Everything seemed so huge when you were still just a kid.
Back then, I was overwhelmed by countless sensations—I was already highly sensitive, with a keen mind and a nose and taste buds that were developing like a pro’s. Which, as I’d later realize, wasn’t always an advantage.
Those magical days always began with a gentle late-spring or midsummer morning. The interior of the white Peugeot 404, license plate 210 LZ 67, had already soaked up the sun before the engine purred to life, and the cabin gave off a scent I could still recognize today—a fragrance I found so pleasant. Back then, I had no idea it was just the smell of warm plastic from the car’s interior.
Yes, the scents of the 404 on sunny days became my madeleine de Proust...
What’s more, the whole family was unusually cheerful because those moments of relaxation and leisure were rare. Everyone worked, and no one had an easy job or was well paid. Without the *Trente Glorieuses*, these experiences might never have happened.
Once we crossed the canton’s borders, I felt like I was light-years away from my everyday surroundings, and every kilometer plunged me deeper into *terra incognita*. It was thrilling. Far from my so-called "medium-sized" town, wheat fields, cornfields, and cabbage patches stretched out, punctuated by tall poles connected by long wires and topped with vegetation—like giant clotheslines without laundry, where magical beanstalks might grow to touch the sky. Back then, I was still far from tasting their product, which was simply beer. At the time, there was still a significant local hop production. Fun fact: it wasn’t until 2002 that Anglo-Saxon scientists proved hops and cannabis belong to the same biological family.
After the fields, the landscape took another step up as it rolled past the little boy’s eyes, often glued to the windows. First came modest hills, then a succession of rolling slopes that soon formed an unbroken chain. Their 700 meters in altitude felt like Himalayan peaks to me—impressive, inert giants, a whole new world. Gazing at them, an intense emotion welled up somewhere between my stomach and lungs, nearly taking my breath away. What mysteries, what treasures did these heights hold?
And then there were the cherries on top—the crowning touch that made the scene even more magical: proud, majestic castles perched on the summits like impassive sentinels. Monuments from the past, yet firmly rooted in the present on their rocky spurs.
The little boy’s eyes sparkled—he’d been given a castle for Christmas, complete with battlements, towers, a drawbridge, and fully armed knights. He’d watched and lived *Ivanhoe* on the only French TV channel that existed back then.

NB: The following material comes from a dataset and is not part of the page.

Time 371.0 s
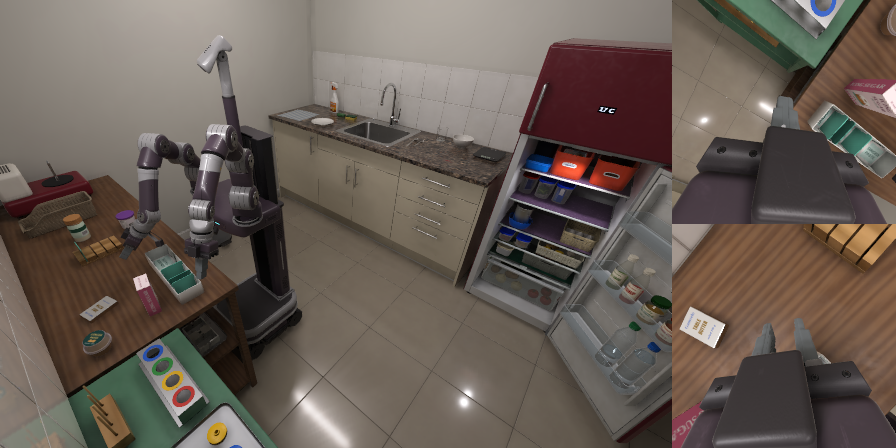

Only once did my paternal grandfather join us on one of these trips. A tall, intelligent man with a face that could shift from stern to mischievous, clearly full of humor and charisma. Sadly, his relationship with alcohol had taken a toll on his life and, by extension, those of his loved ones. He had a strong personality—if his boss crossed the line, he wouldn’t hesitate to punch him, which meant he went through a lot of different jobs. Back then, you could quit one job and easily find another. It was quite something to see him in his final stages, hallucinating pink elephants and even drinking perfume when he had nothing else left. The last time I saw him, he’d slipped away from the doctors and nurses while hospitalized in pretty bad shape—at least, I assume his liver was the issue. We were sitting down for a family lunch when the door burst open, and there he stood in his pajamas, eyes twinkling with mischief, clearly pleased with the dramatic entrance. That theatrical moment didn’t spare us from burying him a few months later at the age of 71. One day, my mother told me the family doctor had quietly remarked that it was a shame—with his robust constitution, he could’ve lived to be a hundred. Yes, the family doctor—this was the man who’d come treat you any day, at almost any hour, just for a phone call. It really existed, it’s not a myth!

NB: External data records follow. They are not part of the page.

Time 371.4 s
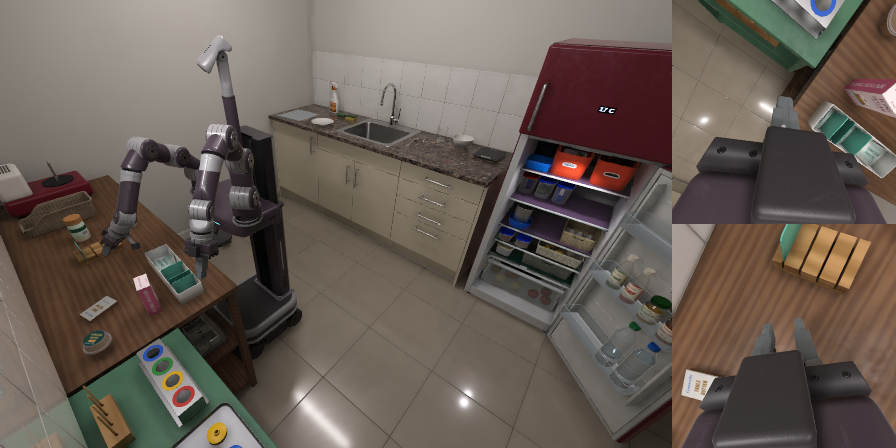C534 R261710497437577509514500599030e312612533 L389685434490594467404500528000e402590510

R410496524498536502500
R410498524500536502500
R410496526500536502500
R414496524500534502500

That day, his wife—my paternal grandmother—was also along for the ride. Everyone agreed that Jeannette was a good woman. She worked as a waitress at *Le Tigre*, the biggest brasserie in town, right in the center. Most customers preferred to be served by her, including local dignitaries and even the mayor. As a kid, I didn’t find her very fun, open, or warm—she seemed a bit stern. Back then, women in their fifties already had the face and build of grandmothers. Same went for men, don’t get me wrong. I had no idea about the struggles she faced because of her husband. I didn’t know that 30 years earlier, she’d had to flee Alsace while pregnant, under threat from Nazi fighter-bombers. I didn’t know she’d had several miscarriages, and that my father—her only surviving child, born prematurely in March 1940 at the other end of France—weighed less than a kilo at birth and was so tiny he could fit in a shoebox. Hard to imagine he’d grow into a strapping man nearly 1.80 meters tall, tipping the scales at 100 kilos.
When you come back from summer camp in early August and ask why she didn’t pick you up with your parents, and they gently tell you she’s "in heaven," you don’t realize she passed away at 54 after suffering greatly from stomach cancer that had spread.

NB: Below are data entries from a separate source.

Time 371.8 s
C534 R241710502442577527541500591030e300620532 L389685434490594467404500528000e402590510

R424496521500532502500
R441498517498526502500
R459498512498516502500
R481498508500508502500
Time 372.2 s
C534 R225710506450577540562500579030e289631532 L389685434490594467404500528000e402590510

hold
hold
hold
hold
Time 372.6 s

Back to that family outing, that enchanted parenthesis. I even remembered where we’d had lunch when I passed through Dambach-la-Ville decades later. One of those charming, flower-filled towns Alsace produces in abundance—and preserves so well. This one sits high on a hill, and I was a bit stunned on the parking lot because the view stretched far, revealing the Alsace plain below—its fields, villages, hills, and forests. The world seemed so vast and enticing that day, even though I was only glimpsing a tiny fraction of it.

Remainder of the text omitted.